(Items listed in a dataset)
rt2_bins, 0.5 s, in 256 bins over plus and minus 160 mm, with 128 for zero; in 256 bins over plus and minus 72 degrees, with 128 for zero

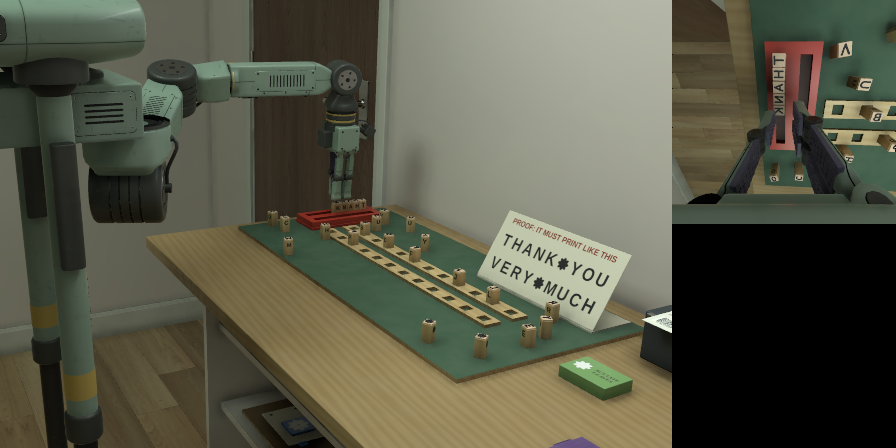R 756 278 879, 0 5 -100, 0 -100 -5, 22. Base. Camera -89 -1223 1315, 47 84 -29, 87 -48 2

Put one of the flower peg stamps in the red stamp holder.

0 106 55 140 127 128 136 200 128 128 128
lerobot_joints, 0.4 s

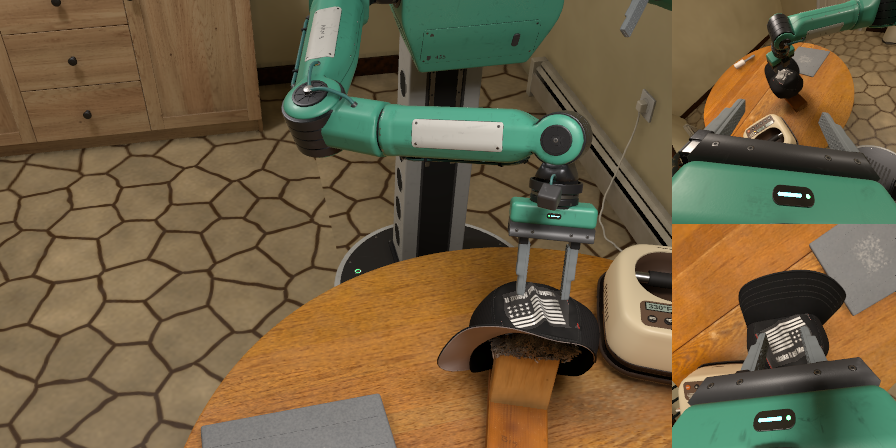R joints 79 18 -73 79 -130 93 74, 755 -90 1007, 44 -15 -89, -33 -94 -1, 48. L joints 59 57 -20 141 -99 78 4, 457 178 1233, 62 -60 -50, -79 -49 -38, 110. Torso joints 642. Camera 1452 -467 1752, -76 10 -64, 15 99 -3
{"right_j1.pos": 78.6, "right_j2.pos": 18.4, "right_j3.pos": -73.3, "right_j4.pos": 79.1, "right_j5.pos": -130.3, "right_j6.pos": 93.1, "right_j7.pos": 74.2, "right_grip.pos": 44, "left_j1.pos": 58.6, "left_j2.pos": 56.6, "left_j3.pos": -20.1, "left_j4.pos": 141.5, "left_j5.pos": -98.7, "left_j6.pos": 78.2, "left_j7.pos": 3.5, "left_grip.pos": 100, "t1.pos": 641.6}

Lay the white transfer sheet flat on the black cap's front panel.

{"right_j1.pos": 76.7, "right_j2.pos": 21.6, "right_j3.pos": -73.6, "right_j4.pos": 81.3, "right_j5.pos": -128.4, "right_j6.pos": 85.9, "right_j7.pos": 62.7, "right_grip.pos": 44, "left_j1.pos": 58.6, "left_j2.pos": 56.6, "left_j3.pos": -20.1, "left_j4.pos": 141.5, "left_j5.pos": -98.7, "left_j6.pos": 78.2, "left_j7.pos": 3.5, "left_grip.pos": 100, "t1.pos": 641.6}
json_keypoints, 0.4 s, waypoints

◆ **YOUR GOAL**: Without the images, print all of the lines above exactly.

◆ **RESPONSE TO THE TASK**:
rt2_bins, 0.5 s, in 256 bins over plus and minus 160 mm, with 128 for zero; in 256 bins over plus and minus 72 degrees, with 128 for zero

R 756 278 879, 0 5 -100, 0 -100 -5, 22. Base. Camera -89 -1223 1315, 47 84 -29, 87 -48 2

Put one of the flower peg stamps in the red stamp holder.

0 106 55 140 127 128 136 200 128 128 128
lerobot_joints, 0.4 s

R joints 79 18 -73 79 -130 93 74, 755 -90 1007, 44 -15 -89, -33 -94 -1, 48. L joints 59 57 -20 141 -99 78 4, 457 178 1233, 62 -60 -50, -79 -49 -38, 110. Torso joints 642. Camera 1452 -467 1752, -76 10 -64, 15 99 -3
{"right_j1.pos": 78.6, "right_j2.pos": 18.4, "right_j3.pos": -73.3, "right_j4.pos": 79.1, "right_j5.pos": -130.3, "right_j6.pos": 93.1, "right_j7.pos": 74.2, "right_grip.pos": 44, "left_j1.pos": 58.6, "left_j2.pos": 56.6, "left_j3.pos": -20.1, "left_j4.pos": 141.5, "left_j5.pos": -98.7, "left_j6.pos": 78.2, "left_j7.pos": 3.5, "left_grip.pos": 100, "t1.pos": 641.6}

Lay the white transfer sheet flat on the black cap's front panel.

{"right_j1.pos": 76.7, "right_j2.pos": 21.6, "right_j3.pos": -73.6, "right_j4.pos": 81.3, "right_j5.pos": -128.4, "right_j6.pos": 85.9, "right_j7.pos": 62.7, "right_grip.pos": 44, "left_j1.pos": 58.6, "left_j2.pos": 56.6, "left_j3.pos": -20.1, "left_j4.pos": 141.5, "left_j5.pos": -98.7, "left_j6.pos": 78.2, "left_j7.pos": 3.5, "left_grip.pos": 100, "t1.pos": 641.6}
json_keypoints, 0.4 s, waypoints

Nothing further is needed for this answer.